If you don’t like these things though, look elsewhere, but they are quite minor things to deal breakers imo.

Pixie2015 · 09/04/2019 21:16

Love the sticker idea and it might also help settle the children to get a sticker after an accident - nits is constant in our school so weekly checks for our kids

musicposy · 09/04/2019 21:22

Both signs of a good nursery in my opinion.

I'm a teacher and accident stickers are very commonly used in school. It alerts all staff to keep an eye on them, and ensures the message gets home if the child is collected by someone who might forget to say. It also works like magic sometimes to let a hurt/ crying child choose a sticker. They have cute designs and the children like them.

Facebook for all the reasons started by PPs above. You need as many parents to read and cooperate as possible to try and stem the spread of nits!

GookledyGobb · 09/04/2019 21:23

Accident stickers are brilliant. We get an accident form in their bag but the sticker brings it to my attention and means I can make the time to read the form/ask questions if I need to.
Nits announcement - they probably sent a message home too but some parents might only have kids in once a week or whatever so mightn’t have had the info from the nursery directly yet and this seems an efficient way of informing people
To me both would be plus points rather than negatives - good and efficient processes to ensure parents get information

user4858 · 09/04/2019 21:43

Thank everyone it seems I am completely over thinking this! It was the first nursery we visited so didn't really question it until we visited others and they all seemed to have different approaches.

OP posts:
Smoggle · 09/04/2019 21:47

Both things sound sensible.

Stravapalava · 09/04/2019 22:47

My DC's school use accident stickers. They say something along of the lines of "I bumped my head today, please look out for signs I am feeling unwell" etc. I think it's a good idea.

Re facebook - sometimes people me don't check their emails / texts etc and something like nits is so contagious that it makes sense to do a mass mail type of thing instead of speaking to each individual parent.

HariboBrenshnio · 09/04/2019 22:54

Sticker is a fab idea. It's let's everyone who deals with the child know something happened and to keep a closer eye and prompts staff at the end of the day to tell parents.

My sons primary gives us a note at the end of the day but they also put a wrist band on the child, saying the injury, so anyone who looks after them knows.

FB also good.

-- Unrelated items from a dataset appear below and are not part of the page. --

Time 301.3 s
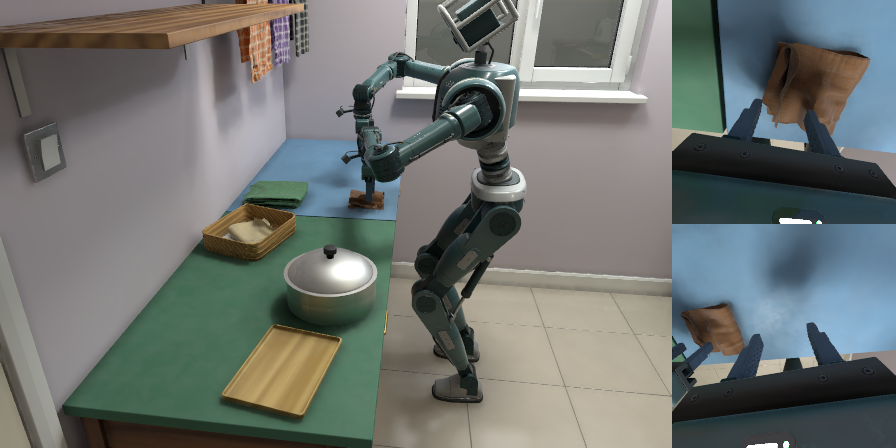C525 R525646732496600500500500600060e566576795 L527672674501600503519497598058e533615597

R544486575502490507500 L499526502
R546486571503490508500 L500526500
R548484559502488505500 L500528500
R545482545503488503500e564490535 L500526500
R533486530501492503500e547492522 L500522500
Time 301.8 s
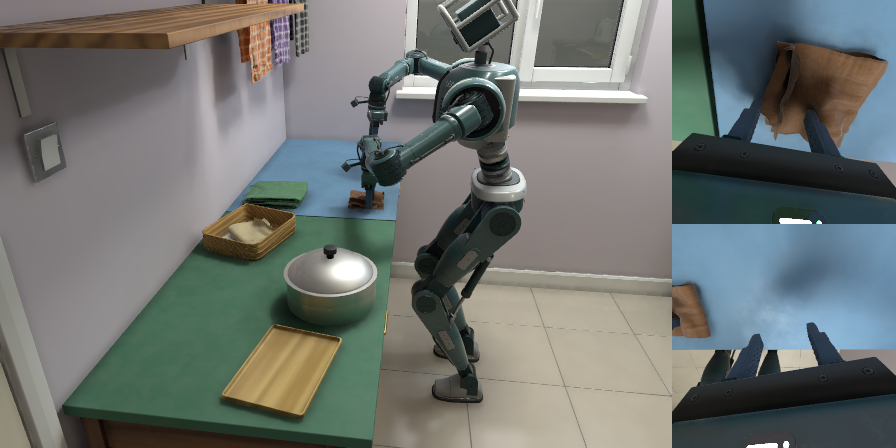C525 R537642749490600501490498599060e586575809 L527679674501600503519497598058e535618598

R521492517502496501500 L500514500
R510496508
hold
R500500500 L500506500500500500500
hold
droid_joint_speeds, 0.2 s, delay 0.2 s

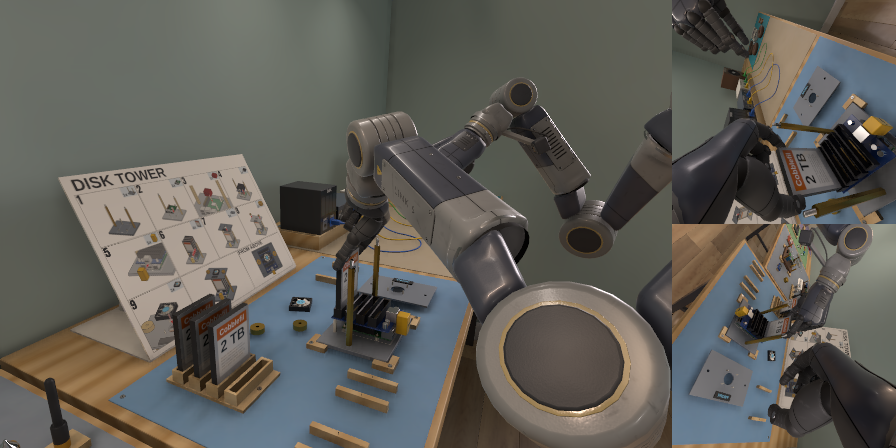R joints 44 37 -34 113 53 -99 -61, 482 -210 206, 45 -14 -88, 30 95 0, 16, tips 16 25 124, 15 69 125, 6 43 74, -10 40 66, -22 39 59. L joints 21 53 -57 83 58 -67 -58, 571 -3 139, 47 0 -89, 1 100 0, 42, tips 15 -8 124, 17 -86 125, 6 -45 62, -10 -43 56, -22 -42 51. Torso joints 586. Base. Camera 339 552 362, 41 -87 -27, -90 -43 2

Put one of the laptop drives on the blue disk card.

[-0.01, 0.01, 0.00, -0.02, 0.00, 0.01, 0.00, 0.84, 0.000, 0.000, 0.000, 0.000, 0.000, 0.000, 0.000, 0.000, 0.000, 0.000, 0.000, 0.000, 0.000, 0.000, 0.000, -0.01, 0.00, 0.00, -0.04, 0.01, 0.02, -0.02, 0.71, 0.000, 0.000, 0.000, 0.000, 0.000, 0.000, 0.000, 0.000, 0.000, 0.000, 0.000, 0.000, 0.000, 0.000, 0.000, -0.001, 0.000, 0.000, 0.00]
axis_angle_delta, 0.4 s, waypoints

I might not read the newsletter but I'll notice the status when I scroll through FB at the end of the day and know to check. Sounds like the nursery has some great ways to communicate with parents.

PregnantSea · 10/04/2019 05:11

I wouldn't have an issue with either of those things but you are entitled to. It's your DC, if the nursery doesn't operate in a way that you like them send them somewhere else. Don't feel like you have to justify it to other people, it's not up to them.

NewName54321 · 10/04/2019 06:35

Neither of the things you mentioned is in itself a negative, actually probably positives, but if they are symptoms of your gut reaction that you don't like or couldn’t trust that setting then don't choose it.
You'd spend all day worrying and when something, even minor, happens you'd be questioning how they handled it because that initial doubt is already there for you.

whitehalleve · 10/04/2019 06:39

Those things wouldn't put me off. The main thing, aside from safety issues, is now loving and caring are they. They rest is just detail.

Purplestorm83 · 10/04/2019 06:52

Both sound fine to me - but don’t choose a nursery just because it’s the closest, if you have doubts about it (or just prefer one that’s slightly further away), or you’ll end up regretting your choice.